FIX BAYONETS!

We stayed in the ditch perhaps for 20 minutes while our own machine guns got set up and our mortars poured round after round onto the hill in front of us. Then came the order "Fix bayonets!'' and a minute later, "Let's go!" and we moved out of the ditch and started up the hill. I thought Oh, my God, is this the way it happens? I had no bayonet on my BAR and didn't know whether to be glad or sorry. We kept running though and after an eternity reached the crest of the hill -- no enemy. They had pulled out, where, we did not know nor care, as long as they were gone.

Our CO decided we would spend the night on the hill and wait until morning at dawn to attack the town, which we later learned was Rott. Allen's squad was put out in front on the top of the rise as outposts and Craft and I dug in on the right flank, the nearest to the enemy. We started digging an L-shaped hole and had not gone down more than 8 inches when water began to seep in. Within a few minutes we had a crude hole dug (it was already dark) and about three inches of water. About 8 inches of dirt was piled up around the edge of our hole as added protection; that gave us then about 20 inches of flimsy protection. Then it came! Whoosh! Bram!! and then just z-z-ziz as shrapnel whizzed over our hole. The Germans were shelling our position. We were fortunate that night to be so far forward because until early in the morning they shelled the main body of the company behind us at regular intervals.

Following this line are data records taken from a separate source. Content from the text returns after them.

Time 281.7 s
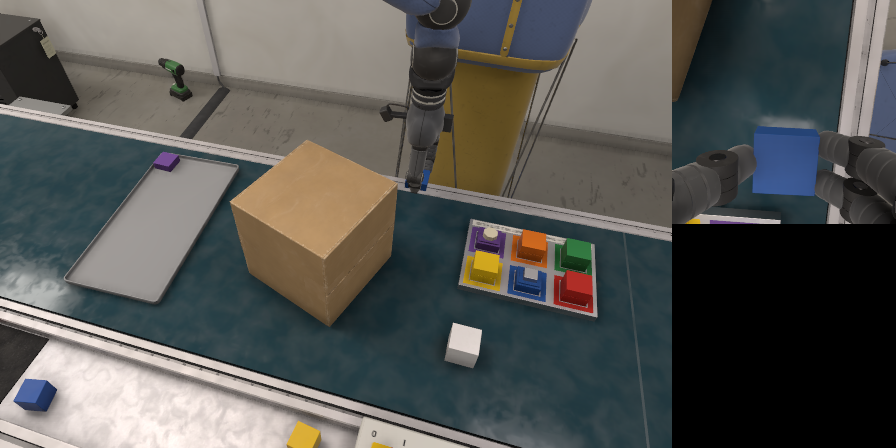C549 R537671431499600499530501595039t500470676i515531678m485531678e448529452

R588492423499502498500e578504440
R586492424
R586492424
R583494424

Craft and I were already soaked to the skin and each time we heard a shell coming we dived in again. The earth shook, fragments smacked into our circle of dirt, but when morning came we were still alive -- almost to our surprise. When we crawled out of our burrow we were mud from top to bottom, wringing wet and nearly frozen, almost too cramped to stand up. We swallowed a K ration and, still munching crackers, began moving down on the town.